Efficient ResNet Model to Predict Protein-Protein Interactions with GPU Computing

Abstract

Protein-protein interactions (PPI) play an important role in the cell activities of organisms. The deep research about PPI can help humans understand the mechanism of life activities and apply protein functions better. Nowadays, PPI prediction algorithms based on amino acid sequences using the recurrent neural network (RNN) can overcome the disadvantages of traditional biological experimental methods and achieve high accuracy.
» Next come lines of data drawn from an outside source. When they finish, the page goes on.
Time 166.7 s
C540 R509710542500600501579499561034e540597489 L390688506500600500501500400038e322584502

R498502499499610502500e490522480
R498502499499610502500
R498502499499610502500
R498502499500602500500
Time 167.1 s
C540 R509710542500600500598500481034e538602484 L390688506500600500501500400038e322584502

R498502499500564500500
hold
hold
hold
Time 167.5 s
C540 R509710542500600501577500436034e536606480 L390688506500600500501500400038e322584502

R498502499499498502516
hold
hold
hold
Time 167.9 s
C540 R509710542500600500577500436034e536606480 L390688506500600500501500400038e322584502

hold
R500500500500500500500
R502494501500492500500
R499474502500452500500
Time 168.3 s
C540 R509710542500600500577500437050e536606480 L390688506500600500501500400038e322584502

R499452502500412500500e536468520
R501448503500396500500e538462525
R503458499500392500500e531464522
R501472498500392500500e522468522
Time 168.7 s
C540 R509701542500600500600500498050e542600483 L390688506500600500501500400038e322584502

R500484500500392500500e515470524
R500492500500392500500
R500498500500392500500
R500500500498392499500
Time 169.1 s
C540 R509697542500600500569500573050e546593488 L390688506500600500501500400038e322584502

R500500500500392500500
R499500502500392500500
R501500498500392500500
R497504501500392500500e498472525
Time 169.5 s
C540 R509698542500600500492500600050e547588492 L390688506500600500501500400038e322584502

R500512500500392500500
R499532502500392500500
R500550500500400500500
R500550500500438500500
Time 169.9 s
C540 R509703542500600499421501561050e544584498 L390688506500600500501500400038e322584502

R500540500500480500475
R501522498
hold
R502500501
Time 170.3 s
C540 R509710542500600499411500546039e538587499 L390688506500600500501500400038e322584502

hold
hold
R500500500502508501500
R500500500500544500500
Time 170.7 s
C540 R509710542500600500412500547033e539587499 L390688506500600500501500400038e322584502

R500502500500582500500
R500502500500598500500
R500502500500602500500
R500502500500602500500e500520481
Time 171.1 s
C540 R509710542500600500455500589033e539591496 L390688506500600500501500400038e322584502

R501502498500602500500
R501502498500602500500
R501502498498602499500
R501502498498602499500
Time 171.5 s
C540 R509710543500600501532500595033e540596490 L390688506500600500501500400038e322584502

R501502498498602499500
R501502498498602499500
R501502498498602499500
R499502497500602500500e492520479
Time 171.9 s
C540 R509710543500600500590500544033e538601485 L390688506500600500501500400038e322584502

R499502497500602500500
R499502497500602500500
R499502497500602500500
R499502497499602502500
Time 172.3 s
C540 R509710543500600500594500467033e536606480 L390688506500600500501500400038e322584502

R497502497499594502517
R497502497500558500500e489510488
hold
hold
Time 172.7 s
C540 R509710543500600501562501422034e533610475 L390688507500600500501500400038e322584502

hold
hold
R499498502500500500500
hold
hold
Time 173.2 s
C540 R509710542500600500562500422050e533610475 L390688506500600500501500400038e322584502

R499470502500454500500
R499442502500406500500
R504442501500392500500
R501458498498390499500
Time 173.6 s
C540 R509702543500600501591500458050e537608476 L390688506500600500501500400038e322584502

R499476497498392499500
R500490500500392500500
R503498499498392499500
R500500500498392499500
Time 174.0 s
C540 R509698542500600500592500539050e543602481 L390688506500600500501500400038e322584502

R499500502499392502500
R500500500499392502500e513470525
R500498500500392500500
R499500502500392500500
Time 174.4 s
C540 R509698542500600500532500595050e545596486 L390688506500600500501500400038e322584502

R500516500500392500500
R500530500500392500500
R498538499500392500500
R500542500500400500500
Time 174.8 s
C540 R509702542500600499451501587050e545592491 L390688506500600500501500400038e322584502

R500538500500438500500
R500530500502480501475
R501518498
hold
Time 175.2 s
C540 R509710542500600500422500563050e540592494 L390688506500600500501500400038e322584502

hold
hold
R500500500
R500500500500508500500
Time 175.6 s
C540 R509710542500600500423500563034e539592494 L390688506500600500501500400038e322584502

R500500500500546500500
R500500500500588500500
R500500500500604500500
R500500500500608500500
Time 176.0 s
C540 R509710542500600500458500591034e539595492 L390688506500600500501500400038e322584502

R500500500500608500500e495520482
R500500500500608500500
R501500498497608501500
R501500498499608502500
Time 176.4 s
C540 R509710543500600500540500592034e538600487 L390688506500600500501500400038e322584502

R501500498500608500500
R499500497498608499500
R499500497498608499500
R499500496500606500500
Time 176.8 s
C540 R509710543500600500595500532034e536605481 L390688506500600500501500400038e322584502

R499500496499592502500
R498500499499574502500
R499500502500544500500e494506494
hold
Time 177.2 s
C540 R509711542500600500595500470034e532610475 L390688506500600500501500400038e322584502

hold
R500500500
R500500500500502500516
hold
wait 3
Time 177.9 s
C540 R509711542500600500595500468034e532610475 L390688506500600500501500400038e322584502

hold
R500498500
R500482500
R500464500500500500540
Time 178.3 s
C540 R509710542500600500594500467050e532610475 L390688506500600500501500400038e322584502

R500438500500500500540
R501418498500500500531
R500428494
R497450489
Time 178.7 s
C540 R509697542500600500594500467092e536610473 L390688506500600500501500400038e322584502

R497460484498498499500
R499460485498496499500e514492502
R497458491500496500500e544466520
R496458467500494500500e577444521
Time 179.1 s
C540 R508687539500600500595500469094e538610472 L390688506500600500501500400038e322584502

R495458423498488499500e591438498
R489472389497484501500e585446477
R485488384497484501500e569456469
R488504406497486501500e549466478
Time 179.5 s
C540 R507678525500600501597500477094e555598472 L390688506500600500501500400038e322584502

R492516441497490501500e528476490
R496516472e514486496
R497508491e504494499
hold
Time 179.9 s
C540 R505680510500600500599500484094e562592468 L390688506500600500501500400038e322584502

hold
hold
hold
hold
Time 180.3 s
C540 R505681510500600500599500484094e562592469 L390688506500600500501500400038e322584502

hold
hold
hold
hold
However, these algorithms are usually time-consuming and cannot take full advantage of graphics processing units (GPU) with efficient computation performance to accelerate PPI prediction, because the RNN model considers the time series of sequences. In this paper, we propose an efficient algorithm based on the residual network (ResNet) model to predict PPI (ResPPI). Our algorithm uses the embedding method to represent amino acid sequences, combining the advantages of powerful feature extraction capabilities of the ResNet with deep layers and GPU performance. The experimental results show that the ResPPI algorithm can ensure high accuracy and reduce training time greatly. Based on the ordinary GPU device, compared with the state-of-the-art LSTM model, the speed of the ResPPI algorithm is five times faster than that of the LSTM, whereas the ResPPI algorithm can achieve similar accuracy to the LSTM. Besides, in the case of unbalanced datasets, the ResPPI algorithm can perform better.